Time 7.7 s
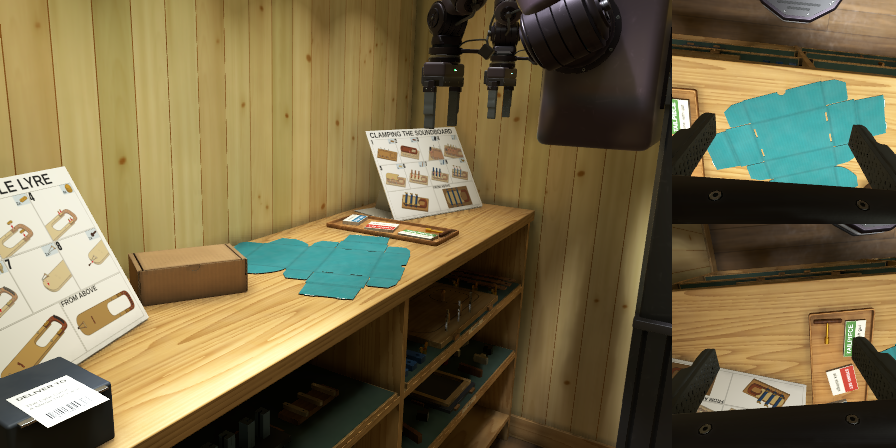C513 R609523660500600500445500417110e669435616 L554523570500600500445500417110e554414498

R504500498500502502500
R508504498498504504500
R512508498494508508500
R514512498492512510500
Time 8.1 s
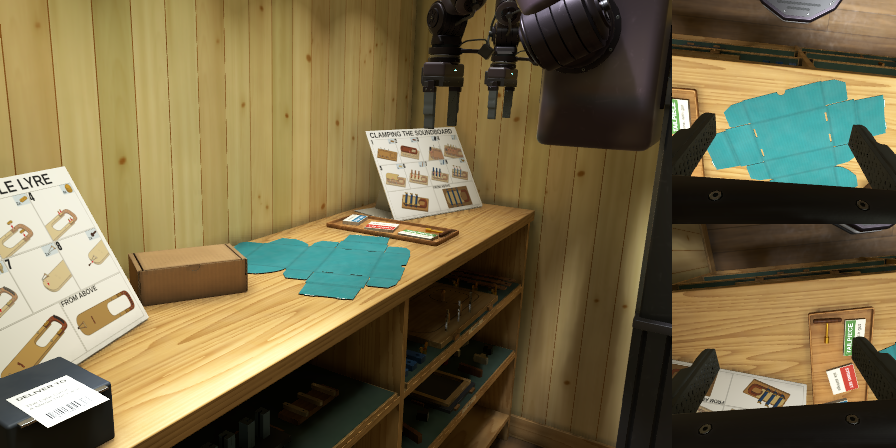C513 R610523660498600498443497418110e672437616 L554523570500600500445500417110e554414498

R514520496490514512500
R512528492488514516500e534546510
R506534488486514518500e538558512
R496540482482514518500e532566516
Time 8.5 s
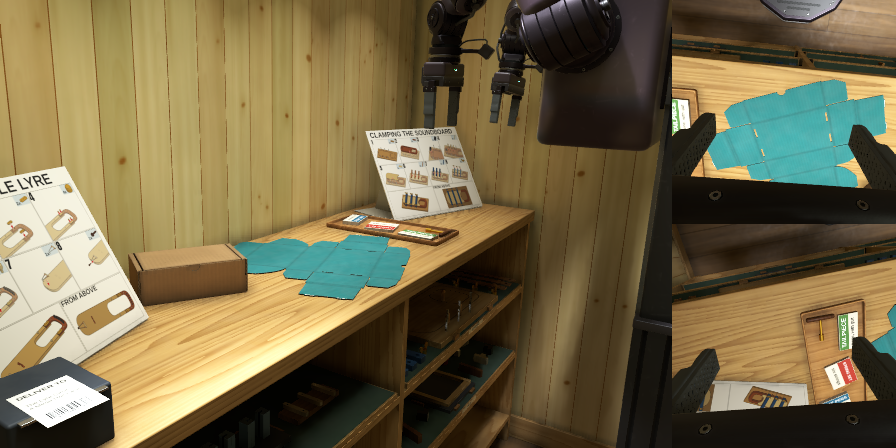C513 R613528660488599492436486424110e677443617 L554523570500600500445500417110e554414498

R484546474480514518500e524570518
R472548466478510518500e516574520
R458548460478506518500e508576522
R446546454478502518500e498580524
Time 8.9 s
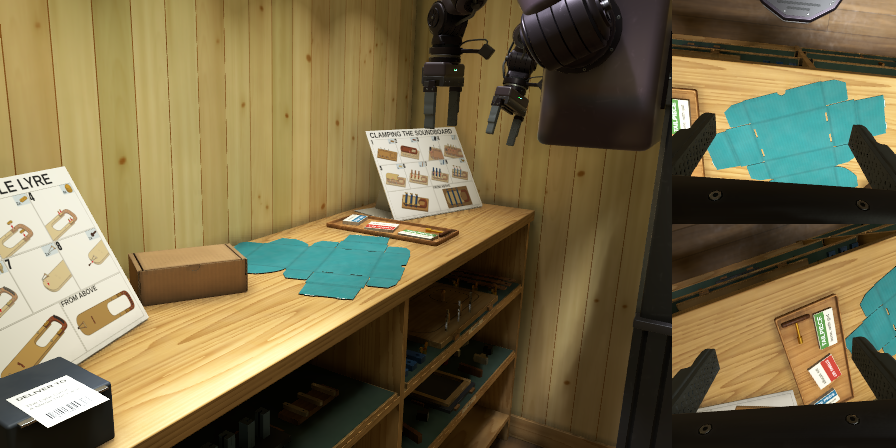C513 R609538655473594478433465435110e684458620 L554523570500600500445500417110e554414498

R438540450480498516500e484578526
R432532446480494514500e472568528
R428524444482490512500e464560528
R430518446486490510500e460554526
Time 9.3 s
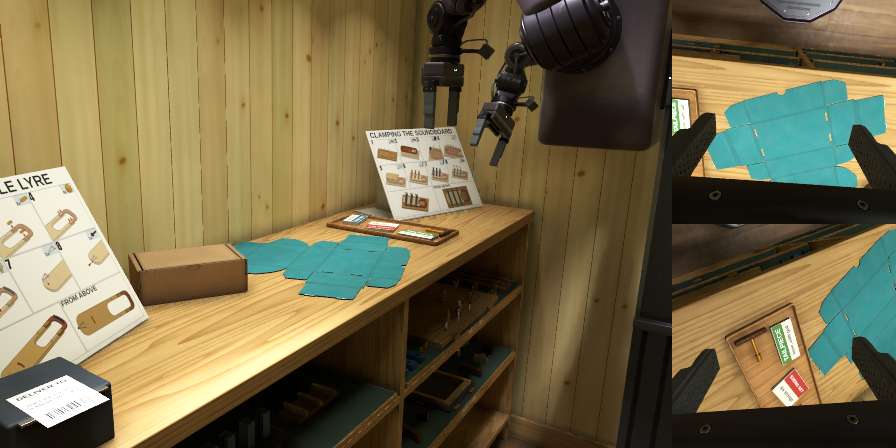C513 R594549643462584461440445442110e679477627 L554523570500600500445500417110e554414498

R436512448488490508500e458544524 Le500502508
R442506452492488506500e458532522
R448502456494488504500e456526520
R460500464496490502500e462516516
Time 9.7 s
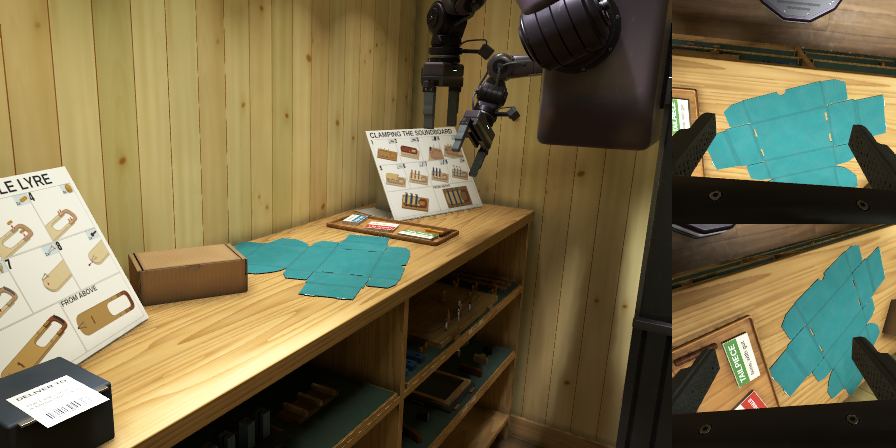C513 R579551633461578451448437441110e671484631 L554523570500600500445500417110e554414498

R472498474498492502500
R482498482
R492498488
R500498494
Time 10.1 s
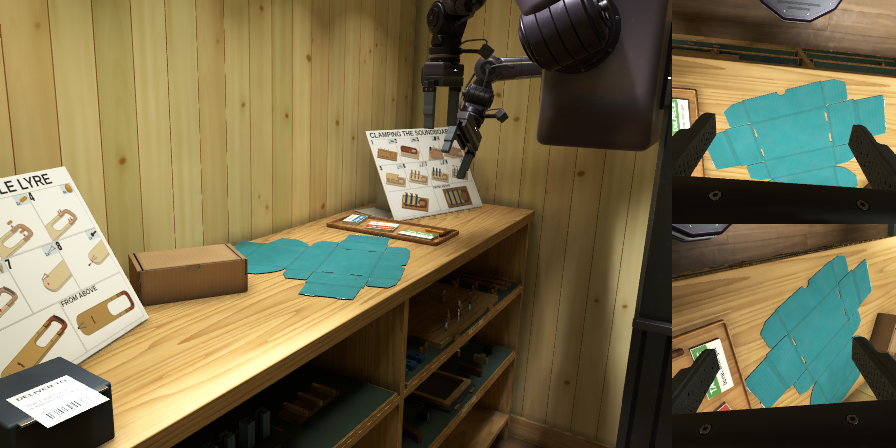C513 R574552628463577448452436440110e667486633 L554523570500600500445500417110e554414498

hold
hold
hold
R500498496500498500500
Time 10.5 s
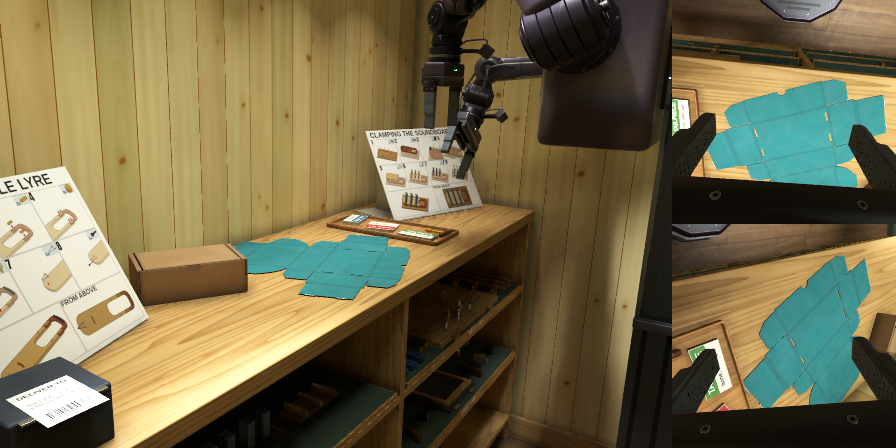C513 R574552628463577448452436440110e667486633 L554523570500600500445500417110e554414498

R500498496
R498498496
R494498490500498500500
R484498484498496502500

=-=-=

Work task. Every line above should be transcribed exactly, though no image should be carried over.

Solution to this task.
Time 7.7 s
C513 R609523660500600500445500417110e669435616 L554523570500600500445500417110e554414498

R504500498500502502500
R508504498498504504500
R512508498494508508500
R514512498492512510500
Time 8.1 s
C513 R610523660498600498443497418110e672437616 L554523570500600500445500417110e554414498

R514520496490514512500
R512528492488514516500e534546510
R506534488486514518500e538558512
R496540482482514518500e532566516
Time 8.5 s
C513 R613528660488599492436486424110e677443617 L554523570500600500445500417110e554414498

R484546474480514518500e524570518
R472548466478510518500e516574520
R458548460478506518500e508576522
R446546454478502518500e498580524
Time 8.9 s
C513 R609538655473594478433465435110e684458620 L554523570500600500445500417110e554414498

R438540450480498516500e484578526
R432532446480494514500e472568528
R428524444482490512500e464560528
R430518446486490510500e460554526
Time 9.3 s
C513 R594549643462584461440445442110e679477627 L554523570500600500445500417110e554414498

R436512448488490508500e458544524 Le500502508
R442506452492488506500e458532522
R448502456494488504500e456526520
R460500464496490502500e462516516
Time 9.7 s
C513 R579551633461578451448437441110e671484631 L554523570500600500445500417110e554414498

R472498474498492502500
R482498482
R492498488
R500498494
Time 10.1 s
C513 R574552628463577448452436440110e667486633 L554523570500600500445500417110e554414498

hold
hold
hold
R500498496500498500500
Time 10.5 s
C513 R574552628463577448452436440110e667486633 L554523570500600500445500417110e554414498

R500498496
R498498496
R494498490500498500500
R484498484498496502500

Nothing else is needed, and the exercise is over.